La modernité aujourd’hui est marquée par trois phénomènes qui se nourrissent mutuellement : l’ouverture au monde, la révolution technologique et la montée en puissance de l’individu face au groupe.
Pour l’embrasser, il faut donc jouer sur trois tableaux : celui de l’innovation, celui de la rénovation sociale et celui de la réforme de l’Etat. Dans un monde instable, le mouvement est la seule manière de conserver l’équilibre. Innovation et formation en sont les moteurs principaux.
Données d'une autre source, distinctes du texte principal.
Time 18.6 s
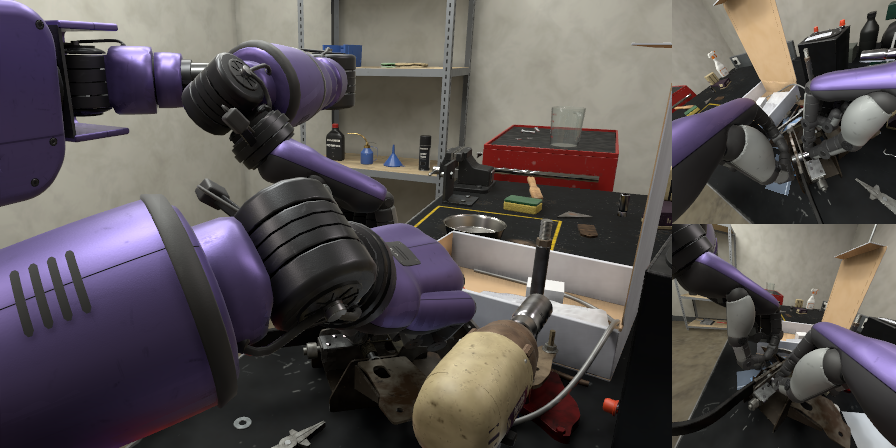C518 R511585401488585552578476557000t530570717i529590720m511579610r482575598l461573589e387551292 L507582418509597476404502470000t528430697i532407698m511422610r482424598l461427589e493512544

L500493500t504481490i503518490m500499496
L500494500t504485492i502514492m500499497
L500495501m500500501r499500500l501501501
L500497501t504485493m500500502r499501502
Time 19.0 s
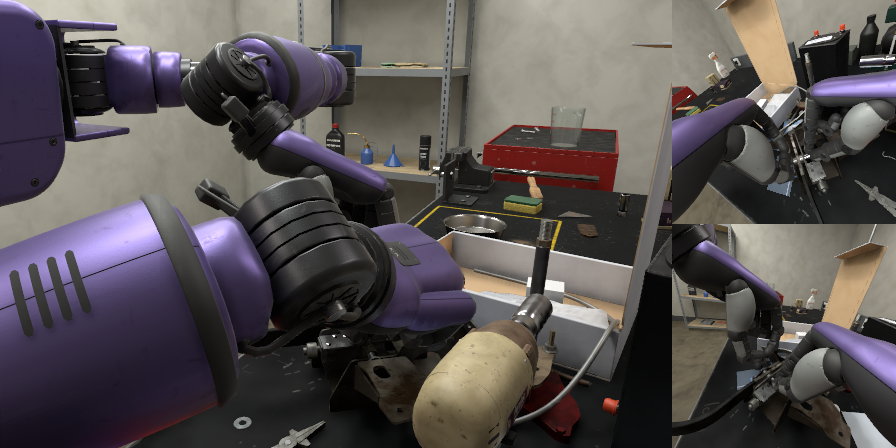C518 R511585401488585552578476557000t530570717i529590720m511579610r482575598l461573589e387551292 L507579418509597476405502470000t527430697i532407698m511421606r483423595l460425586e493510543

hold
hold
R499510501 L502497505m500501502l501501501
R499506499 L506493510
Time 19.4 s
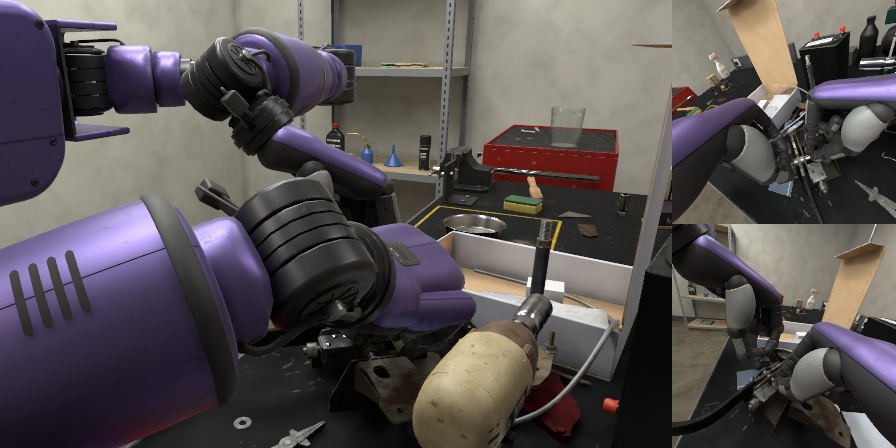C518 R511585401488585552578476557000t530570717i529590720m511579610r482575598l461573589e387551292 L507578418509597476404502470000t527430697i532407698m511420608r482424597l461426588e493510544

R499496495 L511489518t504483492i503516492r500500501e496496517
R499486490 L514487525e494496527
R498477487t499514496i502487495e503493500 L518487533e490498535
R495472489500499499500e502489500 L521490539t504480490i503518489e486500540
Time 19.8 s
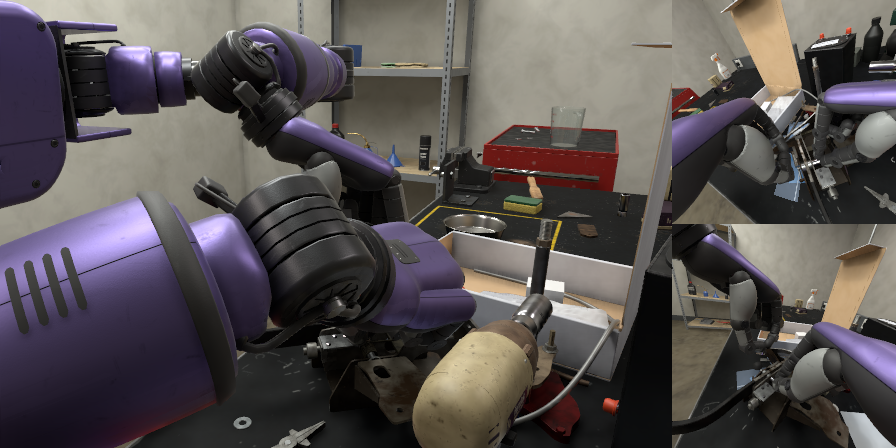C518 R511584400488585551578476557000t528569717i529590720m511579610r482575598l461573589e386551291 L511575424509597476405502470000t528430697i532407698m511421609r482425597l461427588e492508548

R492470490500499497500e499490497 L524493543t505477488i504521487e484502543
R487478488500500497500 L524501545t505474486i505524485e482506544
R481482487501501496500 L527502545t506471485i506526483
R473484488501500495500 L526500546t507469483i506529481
Ils demandent volontarisme et liberté d’action. Le rapport au travail est en train de se réinventer. Quand le salariat est menacé, il faut réfléchir au contrat qui lie l’individu, son employeur et l’Etat.

Enfin, l’Etat doit se réinventer. Redéfinir ses missions, son lien avec les citoyens et ses moyens d’action. Et puis, si l’Europe décidait de réfléchir à un destin commun, ce serait la meilleure médecine pour toutes les maladies, qu’elles soient imaginaires ou bien réelles.